Inspired by the writing’s of Judith Butler, Yael Navaro-Yashin, Luke De Noronha and Nandita Sharma, this garment sought to highlight the reifying performativity of statehood implemented, in part, through the normative category of the ‘citizen’. By examining the performance of statehood in both de facto and established states, citizenship becomes a propagating force in establishing both the state, and national sovereignty only inasmuch as those defined by it abide by norms dictated by the national image. The performative quality of citizenship, and its implied nativity, thereby reify the state and its sovereignty through narratives of belonging defined by the imperial past and its racial hegemony. This garment therefore speaks to an enforced constructed identity, a political force, that isn’t essential to the being of the individual despite its material and painful realities. The unbleached, cotton canvas fabric speaks to the supposed naturality of this category of citizenship, literally made possible by fibres forged during the height of Britain’s brutal Imperial Era, that have become sewn into the performance of the normative – White – citizen, demonstrated through the light coloured fabric and its Georgian Era silhouette.
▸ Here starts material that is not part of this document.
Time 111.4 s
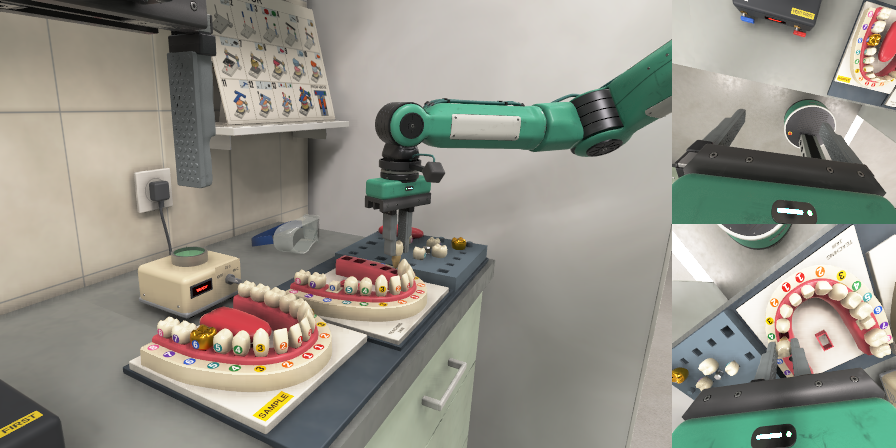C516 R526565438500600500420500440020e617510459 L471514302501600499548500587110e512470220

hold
The heft and frayed seams of this garment were chosen to present how no matter one’s commitment to donning the garment and performing valuable citizenship ‘race, class and status [are] lived through one another’ (De Noronha 2019: 2427), thereby excluding racialized communities from national belonging as the garment and its representative performativity aren’t essential to the individual and, like one’s citizenship, can always be removed.

De Noronha, L. (2019). ‘Deportation, Racism and Multi-Status Britain: Immigration Control and the Production of Race in the Present’. Ethnic and Racial Studies 42:14, 2413-2430.